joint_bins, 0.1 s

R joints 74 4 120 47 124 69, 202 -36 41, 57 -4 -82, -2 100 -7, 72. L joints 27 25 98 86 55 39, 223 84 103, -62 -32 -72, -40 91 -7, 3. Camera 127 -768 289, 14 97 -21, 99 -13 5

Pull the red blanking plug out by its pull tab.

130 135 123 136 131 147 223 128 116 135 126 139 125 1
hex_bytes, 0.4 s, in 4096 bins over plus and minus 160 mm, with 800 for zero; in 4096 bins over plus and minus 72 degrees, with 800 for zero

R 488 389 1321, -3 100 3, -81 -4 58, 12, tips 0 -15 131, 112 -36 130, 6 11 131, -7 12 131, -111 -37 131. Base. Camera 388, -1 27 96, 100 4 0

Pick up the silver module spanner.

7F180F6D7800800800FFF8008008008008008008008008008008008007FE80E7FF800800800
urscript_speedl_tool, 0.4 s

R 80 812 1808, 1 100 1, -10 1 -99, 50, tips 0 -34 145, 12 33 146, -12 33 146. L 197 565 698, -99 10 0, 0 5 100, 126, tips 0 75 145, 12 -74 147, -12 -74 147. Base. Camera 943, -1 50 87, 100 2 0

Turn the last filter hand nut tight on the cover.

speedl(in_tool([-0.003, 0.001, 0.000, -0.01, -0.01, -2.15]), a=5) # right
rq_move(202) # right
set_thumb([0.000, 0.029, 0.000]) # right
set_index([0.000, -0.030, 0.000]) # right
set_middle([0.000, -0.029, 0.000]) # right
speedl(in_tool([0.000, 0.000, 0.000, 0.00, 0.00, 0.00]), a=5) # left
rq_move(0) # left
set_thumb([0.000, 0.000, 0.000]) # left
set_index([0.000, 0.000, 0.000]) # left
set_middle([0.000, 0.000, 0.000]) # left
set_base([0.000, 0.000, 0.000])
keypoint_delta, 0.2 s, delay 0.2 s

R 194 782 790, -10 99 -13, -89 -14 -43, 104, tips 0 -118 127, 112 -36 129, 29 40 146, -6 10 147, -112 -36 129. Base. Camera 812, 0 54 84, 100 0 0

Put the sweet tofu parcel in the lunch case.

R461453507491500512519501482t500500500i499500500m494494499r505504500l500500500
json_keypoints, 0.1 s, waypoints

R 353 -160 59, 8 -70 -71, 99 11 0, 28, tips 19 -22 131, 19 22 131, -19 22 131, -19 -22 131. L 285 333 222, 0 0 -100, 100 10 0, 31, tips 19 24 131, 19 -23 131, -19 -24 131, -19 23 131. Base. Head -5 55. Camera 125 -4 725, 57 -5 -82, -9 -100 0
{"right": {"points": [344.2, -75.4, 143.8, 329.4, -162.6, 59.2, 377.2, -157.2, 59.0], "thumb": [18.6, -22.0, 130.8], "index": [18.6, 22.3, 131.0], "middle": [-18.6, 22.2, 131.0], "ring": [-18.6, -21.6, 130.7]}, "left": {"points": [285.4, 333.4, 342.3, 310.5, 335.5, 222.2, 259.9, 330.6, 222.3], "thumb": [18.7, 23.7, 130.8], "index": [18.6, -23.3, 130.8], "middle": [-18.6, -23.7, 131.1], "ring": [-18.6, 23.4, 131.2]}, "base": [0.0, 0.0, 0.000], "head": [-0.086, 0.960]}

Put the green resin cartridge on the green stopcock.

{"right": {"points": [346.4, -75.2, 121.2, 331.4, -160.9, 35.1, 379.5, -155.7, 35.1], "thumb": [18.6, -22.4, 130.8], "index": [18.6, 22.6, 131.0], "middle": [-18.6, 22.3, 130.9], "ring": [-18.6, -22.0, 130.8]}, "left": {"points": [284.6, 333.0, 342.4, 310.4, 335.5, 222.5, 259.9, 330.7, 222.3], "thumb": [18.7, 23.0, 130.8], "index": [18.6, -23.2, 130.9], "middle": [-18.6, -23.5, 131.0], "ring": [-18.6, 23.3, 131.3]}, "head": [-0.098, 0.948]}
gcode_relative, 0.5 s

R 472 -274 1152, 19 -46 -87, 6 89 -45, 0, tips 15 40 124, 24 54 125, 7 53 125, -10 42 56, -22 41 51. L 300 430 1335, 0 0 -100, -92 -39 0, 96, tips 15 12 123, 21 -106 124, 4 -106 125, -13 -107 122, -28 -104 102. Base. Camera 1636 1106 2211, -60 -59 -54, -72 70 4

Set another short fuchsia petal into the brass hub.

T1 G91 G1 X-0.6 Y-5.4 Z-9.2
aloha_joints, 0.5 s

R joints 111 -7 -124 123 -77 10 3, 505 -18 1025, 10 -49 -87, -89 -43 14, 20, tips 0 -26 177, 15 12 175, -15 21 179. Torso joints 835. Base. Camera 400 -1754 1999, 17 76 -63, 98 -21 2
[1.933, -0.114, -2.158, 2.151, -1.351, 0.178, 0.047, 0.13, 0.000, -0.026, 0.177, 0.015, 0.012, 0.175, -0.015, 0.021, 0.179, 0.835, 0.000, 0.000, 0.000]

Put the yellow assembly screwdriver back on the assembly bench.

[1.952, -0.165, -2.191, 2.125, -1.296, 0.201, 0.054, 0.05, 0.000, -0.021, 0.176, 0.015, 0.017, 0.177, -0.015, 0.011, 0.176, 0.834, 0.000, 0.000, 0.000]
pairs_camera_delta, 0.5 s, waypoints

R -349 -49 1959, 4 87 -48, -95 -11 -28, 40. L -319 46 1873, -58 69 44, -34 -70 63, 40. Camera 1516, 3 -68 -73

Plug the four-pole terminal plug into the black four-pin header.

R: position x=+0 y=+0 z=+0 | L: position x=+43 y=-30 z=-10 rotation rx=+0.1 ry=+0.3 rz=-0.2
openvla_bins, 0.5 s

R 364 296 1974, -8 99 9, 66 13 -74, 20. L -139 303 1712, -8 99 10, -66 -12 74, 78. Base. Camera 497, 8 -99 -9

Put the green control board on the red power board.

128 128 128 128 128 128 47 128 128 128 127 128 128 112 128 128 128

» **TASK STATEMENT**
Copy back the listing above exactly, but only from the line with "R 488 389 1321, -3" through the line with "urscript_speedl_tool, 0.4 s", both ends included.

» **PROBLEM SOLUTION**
R 488 389 1321, -3 100 3, -81 -4 58, 12, tips 0 -15 131, 112 -36 130, 6 11 131, -7 12 131, -111 -37 131. Base. Camera 388, -1 27 96, 100 4 0

Pick up the silver module spanner.

7F180F6D7800800800FFF8008008008008008008008008008008008007FE80E7FF800800800
urscript_speedl_tool, 0.4 s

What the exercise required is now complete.